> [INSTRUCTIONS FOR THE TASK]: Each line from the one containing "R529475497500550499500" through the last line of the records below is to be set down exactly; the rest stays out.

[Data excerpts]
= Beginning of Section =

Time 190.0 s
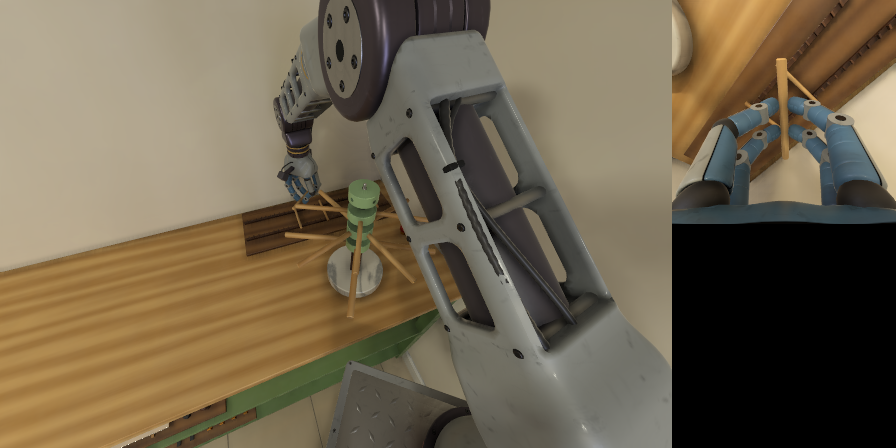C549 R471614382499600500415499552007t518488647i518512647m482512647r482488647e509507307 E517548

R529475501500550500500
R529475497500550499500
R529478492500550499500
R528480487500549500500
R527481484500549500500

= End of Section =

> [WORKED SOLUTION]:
R529475497500550499500
R529478492500550499500
R528480487500549500500
R527481484500549500500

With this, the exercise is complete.